Histology and immunofluorescence microscopy
Freshly harvested mouse tissues were fixed in 10% formalin (Evergreen) overnight at 4°C; tissues were then embedded in paraffin, sectioned (5 µm) and stained with hematoxylin and eosin. For immunohistochemical studies, mouse tissues were embedded in Optimum Cutting Temperature compound (Sakura Finetek), cryosectioned (10 µm) and fixed in ice-cold methanol. After rinsing with acetone, the sections were washed with 0.1% Tween-20 in tris-buffered saline and incubated with M.O.M. Mouse Ig Blocking Reagent (Vector Laboratories). Primary antibodies are listed in Supplementary Material, Table S3B. Binding of primary antibodies was detected with Alexa Fluor-labeled donkey antibodies against goat, rabbit or rat IgG (Invitrogen); the binding of mouse monoclonal antibodies was detected with M.O.M. Biotinylated Anti-Mouse IgG Reagent (Vector Laboratories) and Alexa Fluor-conjugated streptavidin (Invitrogen). DNA was stained with 4′,6-diamidino-2-phenylindole.
Light microscopy images were captured with a Leica MZ6 dissecting microscope [a Plan 0.5× objective (air)] with a DFC290 digital camera (Leica) and a Nikon Eclipse E600 microscope [Plan Fluor 4×/0.13 NA or 10×/0.30 NA objectives (air)] with a DS-Fi2 camera (Nikon). The images were recorded with Leica Application Suite imaging software and NIS-Elements F (Nikon), respectively. Confocal microscopy was performed with a Zeiss LSM700 laser-scanning microscope [Plan Apochromat 10×/0.45 NA or 20×/0.80 NA objectives (air)]. Images along the z-axis were captured and merged images were generated with Zen 2010 software (Zeiss).
Behavioral analysis
The SHIRPA primary screen (13) was performed with adult Lmnaplao-utr/plao-utr mice in the UCLA Behavioral Testing Core facility. The tests included observation of mice in a viewing jar and measurements of transfer arousal, muscle tone, autonomic behaviors and righting reflex. Rotarod testing (14) was also performed. All tests were performed in a blinded fashion.
Statistical analysis
Statistical analyses were performed with GraphPad QuickCalcs (http://www.graphpad.com/ last accessed on 29 October, 2013).
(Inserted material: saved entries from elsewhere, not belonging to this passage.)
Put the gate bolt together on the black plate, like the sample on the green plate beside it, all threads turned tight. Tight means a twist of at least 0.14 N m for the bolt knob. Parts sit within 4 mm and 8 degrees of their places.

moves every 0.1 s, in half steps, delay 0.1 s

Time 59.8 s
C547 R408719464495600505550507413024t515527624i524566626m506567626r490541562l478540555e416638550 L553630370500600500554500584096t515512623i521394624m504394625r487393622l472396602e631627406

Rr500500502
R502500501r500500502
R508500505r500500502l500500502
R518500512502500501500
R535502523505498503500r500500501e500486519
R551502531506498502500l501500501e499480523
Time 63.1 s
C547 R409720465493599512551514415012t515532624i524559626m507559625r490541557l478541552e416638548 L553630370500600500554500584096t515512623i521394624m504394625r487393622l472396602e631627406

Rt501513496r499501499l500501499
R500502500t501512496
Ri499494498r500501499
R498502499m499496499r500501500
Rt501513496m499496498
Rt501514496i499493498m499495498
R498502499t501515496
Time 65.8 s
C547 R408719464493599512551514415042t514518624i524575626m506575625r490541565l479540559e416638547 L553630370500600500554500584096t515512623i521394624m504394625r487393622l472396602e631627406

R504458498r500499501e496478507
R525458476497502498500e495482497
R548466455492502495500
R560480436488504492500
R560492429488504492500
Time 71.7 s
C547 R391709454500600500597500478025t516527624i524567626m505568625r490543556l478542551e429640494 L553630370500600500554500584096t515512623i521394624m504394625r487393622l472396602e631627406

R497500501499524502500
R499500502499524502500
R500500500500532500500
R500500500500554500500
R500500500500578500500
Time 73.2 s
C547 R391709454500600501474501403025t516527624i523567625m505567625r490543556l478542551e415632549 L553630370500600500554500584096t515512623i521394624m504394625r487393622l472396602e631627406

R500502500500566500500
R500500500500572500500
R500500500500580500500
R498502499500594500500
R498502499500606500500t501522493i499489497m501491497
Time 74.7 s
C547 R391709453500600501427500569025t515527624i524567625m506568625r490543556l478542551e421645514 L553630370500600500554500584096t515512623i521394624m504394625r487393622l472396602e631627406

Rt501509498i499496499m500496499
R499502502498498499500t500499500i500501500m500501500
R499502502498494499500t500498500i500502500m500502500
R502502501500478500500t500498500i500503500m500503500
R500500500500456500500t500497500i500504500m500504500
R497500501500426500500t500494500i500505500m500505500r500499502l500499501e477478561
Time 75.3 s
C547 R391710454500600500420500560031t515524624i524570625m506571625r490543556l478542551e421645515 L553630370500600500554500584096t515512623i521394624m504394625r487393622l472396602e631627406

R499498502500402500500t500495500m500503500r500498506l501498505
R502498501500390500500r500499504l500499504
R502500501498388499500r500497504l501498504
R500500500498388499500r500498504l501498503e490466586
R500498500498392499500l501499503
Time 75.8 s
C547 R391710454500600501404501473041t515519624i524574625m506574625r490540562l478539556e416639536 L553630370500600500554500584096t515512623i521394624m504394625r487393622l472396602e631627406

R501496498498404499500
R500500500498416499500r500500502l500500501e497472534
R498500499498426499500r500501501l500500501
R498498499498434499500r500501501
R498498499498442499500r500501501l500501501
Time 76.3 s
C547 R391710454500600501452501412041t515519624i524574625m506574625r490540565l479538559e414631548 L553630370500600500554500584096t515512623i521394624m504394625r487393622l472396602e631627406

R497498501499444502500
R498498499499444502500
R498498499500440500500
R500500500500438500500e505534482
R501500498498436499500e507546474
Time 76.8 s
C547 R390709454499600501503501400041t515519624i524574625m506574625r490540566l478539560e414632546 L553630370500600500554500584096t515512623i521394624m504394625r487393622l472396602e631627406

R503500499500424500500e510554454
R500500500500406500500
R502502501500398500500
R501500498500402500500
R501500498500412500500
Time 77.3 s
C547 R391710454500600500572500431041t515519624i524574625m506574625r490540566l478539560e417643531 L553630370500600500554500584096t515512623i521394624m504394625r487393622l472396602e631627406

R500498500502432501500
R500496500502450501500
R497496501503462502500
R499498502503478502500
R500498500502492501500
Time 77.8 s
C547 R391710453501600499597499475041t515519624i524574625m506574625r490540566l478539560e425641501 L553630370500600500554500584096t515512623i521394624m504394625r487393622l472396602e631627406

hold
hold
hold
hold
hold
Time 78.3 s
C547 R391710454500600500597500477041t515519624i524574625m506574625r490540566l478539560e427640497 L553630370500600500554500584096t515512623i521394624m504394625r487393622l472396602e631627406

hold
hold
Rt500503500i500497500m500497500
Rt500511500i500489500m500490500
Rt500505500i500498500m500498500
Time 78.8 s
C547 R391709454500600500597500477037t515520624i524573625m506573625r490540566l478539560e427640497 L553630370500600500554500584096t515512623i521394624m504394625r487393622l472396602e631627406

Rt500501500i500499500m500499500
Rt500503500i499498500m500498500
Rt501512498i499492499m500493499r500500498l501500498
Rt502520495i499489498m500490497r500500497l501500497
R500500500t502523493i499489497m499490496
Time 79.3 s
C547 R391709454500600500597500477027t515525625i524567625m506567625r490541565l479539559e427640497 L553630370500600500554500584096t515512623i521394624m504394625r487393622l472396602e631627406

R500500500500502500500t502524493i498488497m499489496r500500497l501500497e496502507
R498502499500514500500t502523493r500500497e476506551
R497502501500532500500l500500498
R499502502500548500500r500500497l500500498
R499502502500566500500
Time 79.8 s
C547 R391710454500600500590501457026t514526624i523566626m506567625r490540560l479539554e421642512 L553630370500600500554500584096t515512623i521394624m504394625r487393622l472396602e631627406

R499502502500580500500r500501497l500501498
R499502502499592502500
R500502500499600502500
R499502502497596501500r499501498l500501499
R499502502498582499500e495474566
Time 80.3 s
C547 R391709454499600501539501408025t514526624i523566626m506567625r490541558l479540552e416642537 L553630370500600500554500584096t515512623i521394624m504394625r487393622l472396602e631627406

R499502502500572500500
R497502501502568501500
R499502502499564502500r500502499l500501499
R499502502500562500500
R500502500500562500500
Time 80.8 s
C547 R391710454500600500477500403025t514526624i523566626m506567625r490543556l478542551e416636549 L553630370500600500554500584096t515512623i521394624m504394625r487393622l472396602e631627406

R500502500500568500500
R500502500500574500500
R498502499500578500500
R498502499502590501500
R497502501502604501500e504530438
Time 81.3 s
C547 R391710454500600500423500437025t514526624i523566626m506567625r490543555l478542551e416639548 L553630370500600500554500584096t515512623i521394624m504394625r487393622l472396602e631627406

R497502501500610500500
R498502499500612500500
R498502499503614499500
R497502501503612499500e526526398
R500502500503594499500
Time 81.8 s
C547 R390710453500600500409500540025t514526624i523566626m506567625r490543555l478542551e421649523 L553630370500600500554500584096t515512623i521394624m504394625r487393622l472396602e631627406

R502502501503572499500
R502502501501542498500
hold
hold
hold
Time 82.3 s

Differences in levels of lamin transcripts, proteins and luciferase activities were analyzed by a two-tailed Student's t-test.
Conflict of Interest statement. None declared.
FUNDING
This work was supported by the National Institutes of Health Grants (HL86683 to L.G.F., HL089781 to L.G.F. and AG035626 to S.G.Y.).